Thursday, November 15, 2007

Jane Espenson on writing comedy & drama

Taking a break from the strike today.

One question I'm often asked is can a writer go back and forth between comedy and drama and just how different are the required skills? Since my drama resume is limited to selected scenes from MASH and comedies that didn't work so I called them dramas, I thought I would ask someone who really does thrive in both worlds -- fellow blogger and terrific writer, Jane Espenson.



Hi all. Jane Espenson here. Ken has been kind enough to let me drop by and shill my book here. It's a nifty little collection of essays, called "Serenity Found," about the dearly departed show Firefly and the movie Serenity that followed it.

Ken suggested that for this guest gig, I might want to talk about what it's like to go back and forth between writing comedy and writing drama. I've been lucky enough to get to do this, having written for half-hours including Dinosaurs, and Ellen, and more recently Jake in Progress and the newest Andy Richter project, Andy Barker, PI. My one-hour jobs include Buffy the Vampire Slayer, Firefly, Gilmore Girls, and my current position at Battlestar Galactica, among others. I was initially urged not to try to create a career like that -- my agent at the time worried that it would look "unfocused." Maybe he was right, but, man, I'm having fun.

Switching back and forth between some of these shows has been like that sport where you have to ski for a while and then shoot a gun and then ski some more. The activities are so different, require such different skills, that you feel crazy for putting them together.

I'm actually talking here more about the difference between multi-camera and single-camera, more than I am between half-hour and hour. It's the "puttin' on a show for a live audience" aspect of multi-camera that makes the whole procedure so different. The production of each episode is so intense and immediate, that it becomes the center of the staff's life, their time split between run-throughs and group rewrites on this week's script, and group rewrites of NEXT week's script. You spend almost all your time in that writers' room, and some of it on a sound stage, and none of it at home. And much of the time in the room is spent pitching jokes... tossing words into the air in full view of the rest of the staff. I love the sweaty energy of it, and when you feel like you're contributing, there's nothing like it. And, of course, nothing can compare to hearing a live audience laughing out loud at your joke. It's a job made of adrenaline and guts.

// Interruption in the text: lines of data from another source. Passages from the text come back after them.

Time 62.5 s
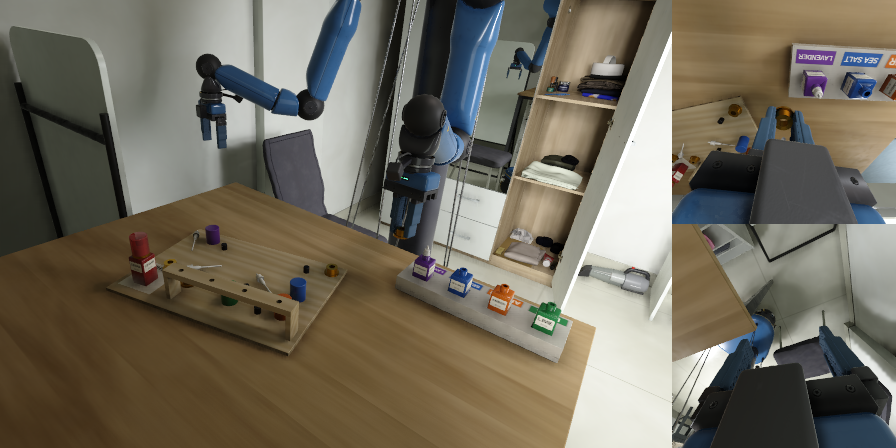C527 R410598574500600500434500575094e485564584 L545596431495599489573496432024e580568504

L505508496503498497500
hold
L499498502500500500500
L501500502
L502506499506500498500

Writing for an hour drama, even a funny one, is a quieter job, with better hours. You still spend a lot of time in the writers' room, but you're looking at a cork board, breaking story, not at a monitor, pitching lines. It can still be a sweaty and urgent business, especially if a story is refusing to break, and the time to produce a draft is dwindling, but the quantities of sweat are smaller and don't actually fly off your head like in a cartoon.

Dramas also generally allow each writer to get more of their words into the mouths of the actors, since there isn't a communal rewrite process. The downside of this is that there's less opportunity to watch more experienced writers sharpen your thoughts for you right in front of your eyes. I always tell people to work on a comedy for a while to learn how to write jokes. Then go to a drama so you can get your jokes on the air.

To return to my biathlon metaphor, drama writing is the cross-country skiing part, requiring solitary patience and an evenness of effort. Multi-cam comedy writing is shooting the rifle -- intense, immediate, and loud.

And, in light of current events, let me add that despite these differences, the core of the job -- skillful word-wrangling -- is the same. Not everyone can do it. If you can, be proud, find the right niche or niches for you, and don't let anyone tell you that what you do doesn't deserve fair compensation.